Rental Car Companies Resort to Buying Used Cars Amid Microchip Shortage

Christian Wardlaw | May 04, 2021

A global microchip shortage is wreaking havoc across business supply chains, including those that fuel the automotive industry. 

rental car companies buying used cars amid shortage

Without the vital components, car companies must pause production, producing a scarcity of new vehicle inventory just as America’s economy is revving back up. This situation makes it harder for you to find the exact car, truck, or SUV you want to buy. And it makes it harder for you to rent a vehicle when traveling on business or for pleasure.

If you haven’t heard, car dealers are having a tough time keeping new vehicles stocked. The automotive industry’s production problems also make it difficult for rental car companies to buy new vehicles to replenish fleets. During the pandemic and associated steep drop-off in travel, rental car companies sold significant portions of their fleets to survive. Now that people are traveling again, rental car shortages are pushing prices higher – in some cases to stratospheric levels.

For example, if you travel to Honolulu, Hawaii for a week in July, a “Nissan Versa or similar” will cost $830 if you book a reservation two months in advance. Based on a search on travel website Expedia, that is one of the least expensive rental vehicles available at the airport from July 7 to 14. Since Hawaii is a popular travel destination for families, vans are the most costly vehicles to rent right now. The cheapest Chrysler Pacifica rental is a whopping $2,964 for the week.

These rates reflect the imbalance between supply and demand and are forecast to fuel profits as rental car companies rebound from a year of lost revenue. However, to ease this financial pain with consumers and to combat rental car apps such as Turo from siphoning customers, the big rental car companies are buying used vehicles to restock their fleets. (Through Turo, a 5-year-old Toyota Corolla is available in Honolulu for that same week for just $34 per day.)

“The global microchip shortage has impacted the entire car-rental industry’s ability to receive new vehicle orders as quickly as we would like,” Hertz spokesperson Lauren Luster told Automotive News. “Hertz is supplementing our fleet by purchasing low-mileage, preowned vehicles from a variety of channels including auctions, online auctions, dealerships, and cars coming off lease programs.”

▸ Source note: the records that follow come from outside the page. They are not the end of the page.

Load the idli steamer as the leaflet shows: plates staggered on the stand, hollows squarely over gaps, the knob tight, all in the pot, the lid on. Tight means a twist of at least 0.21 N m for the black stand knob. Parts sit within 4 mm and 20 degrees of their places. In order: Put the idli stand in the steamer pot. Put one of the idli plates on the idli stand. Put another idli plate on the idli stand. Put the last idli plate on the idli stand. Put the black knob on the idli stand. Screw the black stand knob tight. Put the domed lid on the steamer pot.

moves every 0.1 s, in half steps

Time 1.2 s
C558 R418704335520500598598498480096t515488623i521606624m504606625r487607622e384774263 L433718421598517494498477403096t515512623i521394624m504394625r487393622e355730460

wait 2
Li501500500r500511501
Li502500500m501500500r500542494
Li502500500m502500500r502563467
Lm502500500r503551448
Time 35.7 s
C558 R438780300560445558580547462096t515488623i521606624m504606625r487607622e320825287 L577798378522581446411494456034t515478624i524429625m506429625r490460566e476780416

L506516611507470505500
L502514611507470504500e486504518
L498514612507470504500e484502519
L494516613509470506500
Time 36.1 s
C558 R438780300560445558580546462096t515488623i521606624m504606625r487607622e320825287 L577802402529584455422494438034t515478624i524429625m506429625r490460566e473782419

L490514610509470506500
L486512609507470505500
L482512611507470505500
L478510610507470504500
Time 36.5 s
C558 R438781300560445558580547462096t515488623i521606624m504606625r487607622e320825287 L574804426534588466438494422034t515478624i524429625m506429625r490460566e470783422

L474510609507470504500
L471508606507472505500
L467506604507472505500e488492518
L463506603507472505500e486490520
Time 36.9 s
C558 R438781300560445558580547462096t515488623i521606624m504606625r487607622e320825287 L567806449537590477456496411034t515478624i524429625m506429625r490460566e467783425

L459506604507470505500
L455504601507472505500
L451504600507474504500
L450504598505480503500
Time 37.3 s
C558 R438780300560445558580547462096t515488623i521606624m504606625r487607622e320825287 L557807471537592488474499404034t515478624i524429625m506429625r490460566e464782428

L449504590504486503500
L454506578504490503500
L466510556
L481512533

With continued production problems stemming from the microchip shortage, the pipeline of new cars won’t fill until later this year. In addition to demand from rental car companies, consumers seeking vehicles are also turning to the used car market to find their next ride. Demand for pre-owned cars, trucks, and SUVs is strong, pushing prices for them much higher than is typical.

What does this mean for consumers? If you don’t need a new vehicle right now, wait until the semiconductor industry resolves the microchip shortage. If you have an extra vehicle that your household rarely uses, now is an excellent time to sell it to realize maximum resale value.

Or, if you live in a tourist hotspot, you might want to look into putting your car on Turo and make a little extra money on the side.

Trusted publications are the sources of information for this article. It was accurate on May 4, 2021, but it may have changed since that date.